11 responses to “Going in Circles by Fred Osuna

  1. guy

    You do feel like a breed apart when you’re unemployed. This conveys ‘bleak’ but is a pleasure to read. That’s a neat trick.

  2. Deborah A. Upton

    Your line: “I could use some work, just to feel some food in my belly” feels like a step away from desperation–only with one more step there wouldn’t be any strength left for desperation. Sad.

  3. this was clever throughout all the way to the end. one good turn deserves another. really nice, fred.

  4. sad story, told in a beautiful way. i like how each paragraph adds a glimpse, a reflection, a childhood memory, a realization.

  5. Fantastic story, the dark pathos just beneath the surface.
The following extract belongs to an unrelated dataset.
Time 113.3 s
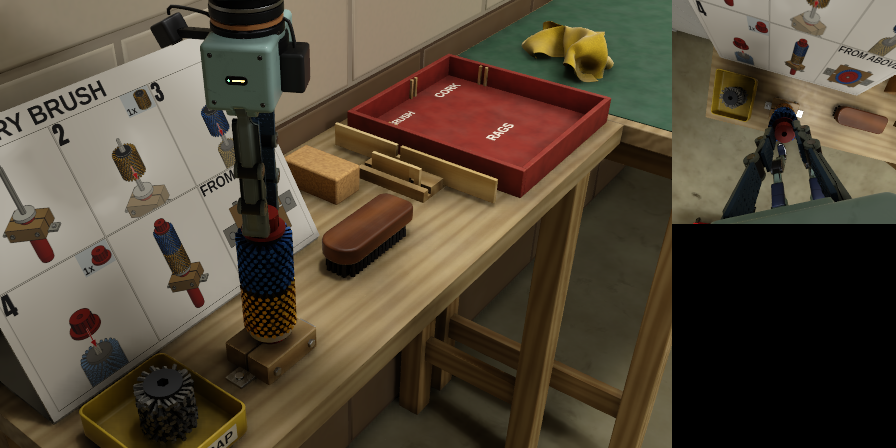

And all of the nuances are just expertly crafted, tight, spare. Lovely.

  6. You fit a great deal of story into this small piece, Fred. I like the past, present, and future all hinted at. You could have told this story: unemployed man walking the block in circles–but instead you’ve shown us. Nicely done.
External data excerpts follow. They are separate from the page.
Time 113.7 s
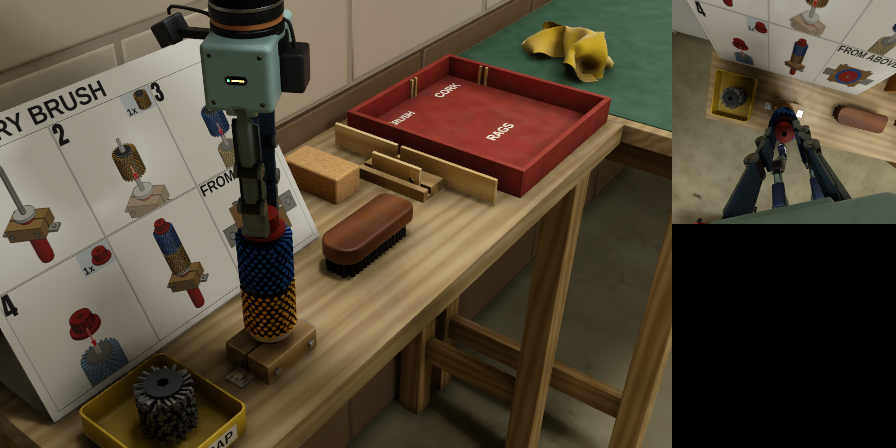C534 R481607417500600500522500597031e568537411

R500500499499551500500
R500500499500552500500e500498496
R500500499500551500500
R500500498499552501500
  7. The way you talked about the dog circling and then circling for work really works here. I remember when I waitressed we used to give homeless people a meal if they would sweep the parking lot or something, and this story made me remember that. So sad.

  8. Thanks, all of you, for the thoughtful comments.

    I thought I’d add a word about where this story came from:
    I was sitting in my truck a few days after our recent Southern ice storm, checking e-mail on the BlackBerry and making some notes for the day. It was bitter cold outside. As I sat there, I noticed a man pacing up the street in a grimy parka, constantly looking over his shoulder and all around him as he walked. Several minutes later, he walked past me again, going the same direction on the same side of the street. It was then that I noticed he was circling the block. I immediately thought of that silly joke my father had made when I was a kid, regarding my beagle’s habit of circling before sleep. And there it was.

  9. guy

    You could do another one about the guy sitting in his truck in an ice storm watching the other guy circle the block.

  10. Pingback: Week #26 – Animal behavior | 52|250 A Year of Flash

  11. subtle and poignant take on the theme….the lines between comfort/stability and desperation drawn quite well with the circling images playing the central role. The father’s evasive answer too sets things up just right, as if there’s never really a firmness to things, truth itself can be as temporary as good fortune.